Hummingbird Cupcakes

(144)
Yield:
24 cupcakes

This big batch of hummingbird cupcakes is reminiscent of our Hummingbird Cake recipe. It's delicious and features a tasty cream cheese icing. Recipe from Martha Stewart Living, June 2003.

Ingredients

  • 3 cups all-purpose flour, plus more for pan

  • 1 teaspoon baking soda

  • 1 teaspoon ground cinnamon

  • ½ teaspoon salt

  • 1 cup (2 sticks) unsalted butter, melted and cooled

  • 2 teaspoons pure vanilla extract

  • 2 cups sugar

  • 3 large eggs

  • 2 cups mashed ripe banana (about 3 large)

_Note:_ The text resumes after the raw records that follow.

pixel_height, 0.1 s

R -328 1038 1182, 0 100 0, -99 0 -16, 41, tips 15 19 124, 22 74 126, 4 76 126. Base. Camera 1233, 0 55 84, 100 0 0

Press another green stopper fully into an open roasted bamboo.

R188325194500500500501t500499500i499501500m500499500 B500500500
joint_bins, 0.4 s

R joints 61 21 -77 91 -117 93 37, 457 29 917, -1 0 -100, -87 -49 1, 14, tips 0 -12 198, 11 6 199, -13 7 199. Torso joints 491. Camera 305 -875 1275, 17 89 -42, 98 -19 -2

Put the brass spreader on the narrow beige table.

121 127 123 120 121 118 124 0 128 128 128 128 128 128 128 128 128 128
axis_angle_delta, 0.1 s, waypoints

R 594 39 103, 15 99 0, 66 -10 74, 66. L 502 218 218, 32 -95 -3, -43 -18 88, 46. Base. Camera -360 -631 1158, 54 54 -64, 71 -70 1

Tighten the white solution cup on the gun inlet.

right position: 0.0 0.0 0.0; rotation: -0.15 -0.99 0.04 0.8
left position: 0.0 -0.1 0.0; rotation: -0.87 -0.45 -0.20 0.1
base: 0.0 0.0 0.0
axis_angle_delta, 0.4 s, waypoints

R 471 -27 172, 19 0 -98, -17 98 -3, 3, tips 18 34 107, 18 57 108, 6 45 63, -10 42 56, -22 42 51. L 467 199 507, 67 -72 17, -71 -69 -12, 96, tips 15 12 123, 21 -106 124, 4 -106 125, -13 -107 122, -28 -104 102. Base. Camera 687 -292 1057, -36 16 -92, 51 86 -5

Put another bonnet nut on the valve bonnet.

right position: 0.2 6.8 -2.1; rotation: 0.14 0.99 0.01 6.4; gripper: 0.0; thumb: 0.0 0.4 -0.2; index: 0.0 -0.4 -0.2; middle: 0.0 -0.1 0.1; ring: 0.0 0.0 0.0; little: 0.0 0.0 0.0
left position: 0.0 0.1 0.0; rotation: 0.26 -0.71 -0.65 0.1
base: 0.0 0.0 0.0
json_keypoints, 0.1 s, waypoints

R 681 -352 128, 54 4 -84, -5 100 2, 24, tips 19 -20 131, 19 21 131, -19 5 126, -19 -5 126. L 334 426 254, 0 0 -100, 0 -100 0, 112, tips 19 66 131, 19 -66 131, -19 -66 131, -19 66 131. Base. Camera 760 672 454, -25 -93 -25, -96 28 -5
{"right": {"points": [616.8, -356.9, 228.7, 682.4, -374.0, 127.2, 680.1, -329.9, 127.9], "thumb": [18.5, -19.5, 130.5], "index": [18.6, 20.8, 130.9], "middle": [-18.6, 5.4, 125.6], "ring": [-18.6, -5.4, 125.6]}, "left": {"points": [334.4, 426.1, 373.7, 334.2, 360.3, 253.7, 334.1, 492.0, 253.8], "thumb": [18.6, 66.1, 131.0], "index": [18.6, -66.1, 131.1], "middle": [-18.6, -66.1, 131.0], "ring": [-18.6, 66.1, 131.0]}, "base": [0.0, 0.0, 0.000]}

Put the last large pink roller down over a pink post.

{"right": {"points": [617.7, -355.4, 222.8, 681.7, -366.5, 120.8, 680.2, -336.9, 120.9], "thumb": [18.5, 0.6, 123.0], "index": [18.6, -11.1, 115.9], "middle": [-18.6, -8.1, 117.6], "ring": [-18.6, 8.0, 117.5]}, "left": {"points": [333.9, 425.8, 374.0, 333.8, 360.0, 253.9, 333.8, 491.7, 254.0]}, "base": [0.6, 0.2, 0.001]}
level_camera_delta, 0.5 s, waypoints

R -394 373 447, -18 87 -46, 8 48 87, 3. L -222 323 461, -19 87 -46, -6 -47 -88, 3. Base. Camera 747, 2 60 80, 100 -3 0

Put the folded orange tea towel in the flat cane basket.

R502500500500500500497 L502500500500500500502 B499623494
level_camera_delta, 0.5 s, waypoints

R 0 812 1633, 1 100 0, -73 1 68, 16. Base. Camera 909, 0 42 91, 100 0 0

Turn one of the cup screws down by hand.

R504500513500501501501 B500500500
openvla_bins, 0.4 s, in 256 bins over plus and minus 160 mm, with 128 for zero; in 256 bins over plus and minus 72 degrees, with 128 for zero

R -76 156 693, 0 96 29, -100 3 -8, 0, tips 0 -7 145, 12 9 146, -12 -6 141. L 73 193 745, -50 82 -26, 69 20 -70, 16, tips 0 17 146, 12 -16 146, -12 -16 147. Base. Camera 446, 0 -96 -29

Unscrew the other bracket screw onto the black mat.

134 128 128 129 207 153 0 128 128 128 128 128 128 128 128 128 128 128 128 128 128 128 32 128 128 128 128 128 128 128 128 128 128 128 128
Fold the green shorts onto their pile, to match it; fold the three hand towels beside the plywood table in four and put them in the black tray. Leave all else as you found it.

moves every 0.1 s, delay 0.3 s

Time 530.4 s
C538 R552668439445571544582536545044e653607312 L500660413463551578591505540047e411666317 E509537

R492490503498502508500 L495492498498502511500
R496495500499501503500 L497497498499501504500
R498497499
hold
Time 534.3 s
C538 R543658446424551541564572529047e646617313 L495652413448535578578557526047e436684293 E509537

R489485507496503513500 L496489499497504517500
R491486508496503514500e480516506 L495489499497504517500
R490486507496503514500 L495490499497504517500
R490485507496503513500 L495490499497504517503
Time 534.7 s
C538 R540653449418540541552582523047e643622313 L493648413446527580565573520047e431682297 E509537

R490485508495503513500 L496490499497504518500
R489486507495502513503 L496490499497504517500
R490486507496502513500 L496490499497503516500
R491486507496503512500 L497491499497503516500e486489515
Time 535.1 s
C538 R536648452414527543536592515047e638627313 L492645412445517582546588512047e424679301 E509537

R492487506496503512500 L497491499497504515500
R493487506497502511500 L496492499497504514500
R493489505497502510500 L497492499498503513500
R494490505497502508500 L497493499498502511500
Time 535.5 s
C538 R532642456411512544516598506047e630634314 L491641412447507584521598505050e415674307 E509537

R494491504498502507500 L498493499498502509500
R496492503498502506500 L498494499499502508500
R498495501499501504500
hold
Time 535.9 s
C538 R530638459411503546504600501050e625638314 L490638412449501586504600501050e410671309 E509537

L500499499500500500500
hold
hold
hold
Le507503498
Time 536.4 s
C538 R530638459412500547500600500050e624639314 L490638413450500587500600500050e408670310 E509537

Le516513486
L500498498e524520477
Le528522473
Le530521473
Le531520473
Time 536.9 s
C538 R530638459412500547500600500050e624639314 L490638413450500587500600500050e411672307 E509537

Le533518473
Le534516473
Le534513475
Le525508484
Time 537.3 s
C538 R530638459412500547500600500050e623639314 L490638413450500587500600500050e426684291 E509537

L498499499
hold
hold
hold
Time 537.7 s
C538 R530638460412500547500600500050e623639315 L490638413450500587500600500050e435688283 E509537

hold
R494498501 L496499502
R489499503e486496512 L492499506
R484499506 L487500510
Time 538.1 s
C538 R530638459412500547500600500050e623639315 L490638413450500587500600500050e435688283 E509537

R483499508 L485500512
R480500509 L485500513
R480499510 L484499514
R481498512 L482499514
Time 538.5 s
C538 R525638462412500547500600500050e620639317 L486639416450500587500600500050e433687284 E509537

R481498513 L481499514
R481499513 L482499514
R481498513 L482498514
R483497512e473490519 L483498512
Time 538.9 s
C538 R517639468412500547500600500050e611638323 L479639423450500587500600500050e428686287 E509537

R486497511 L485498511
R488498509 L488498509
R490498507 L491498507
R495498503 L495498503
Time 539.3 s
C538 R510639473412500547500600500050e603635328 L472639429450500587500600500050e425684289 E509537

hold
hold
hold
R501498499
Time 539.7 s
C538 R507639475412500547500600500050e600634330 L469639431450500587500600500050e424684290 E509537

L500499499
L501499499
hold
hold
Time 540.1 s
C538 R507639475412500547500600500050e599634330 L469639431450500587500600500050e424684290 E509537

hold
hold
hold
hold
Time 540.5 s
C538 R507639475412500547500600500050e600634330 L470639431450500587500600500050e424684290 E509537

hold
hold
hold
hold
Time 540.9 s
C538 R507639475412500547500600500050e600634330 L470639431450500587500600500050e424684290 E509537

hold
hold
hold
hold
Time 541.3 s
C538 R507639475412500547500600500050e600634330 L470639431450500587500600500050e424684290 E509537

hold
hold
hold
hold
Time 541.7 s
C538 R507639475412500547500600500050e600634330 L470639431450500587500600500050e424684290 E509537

  • 1 can (8 ounces) crushed pineapple, drained

  • 1 cup chopped walnuts or pecans

  • 1 cup unsweetened desiccated coconut

  • Easy Cream Cheese Frosting

  • Dried Pineapple Flowers

Directions

  1. Preheat oven to 350 degrees.with rack in center. Line cupcake pan with paper liners; set aside. In a medium bowl, whisk together flour, baking soda, cinnamon, and salt; set aside.

  2. In the bowl of an electric mixer fitted with the paddle attachment, beat butter, vanilla, and sugar until combined, about 2 minutes. Add eggs one at a time, incorporating each before adding the next. Beat at medium speed until mixture is pale yellow and fluffy, about 3 minutes.

  3. In a medium bowl, stir together banana, pineapple, walnuts, and coconut. Add to egg mixture, mixing until combined. Stir in flour mixture.

  4. Divide batter evenly among liners, filling about 2/3 full. Bake, rotating pans halfway through, until golden brown and a cake tester inserted in the center comes out clean, 25 to 28 minutes.

  5. Transfer to a wire rack to cool completely. Once cupcakes have cooled, use a small offset spatula to frost tops of each cupcake. Decorate with dried pineapple flowers, if desired. Serve at room temperature.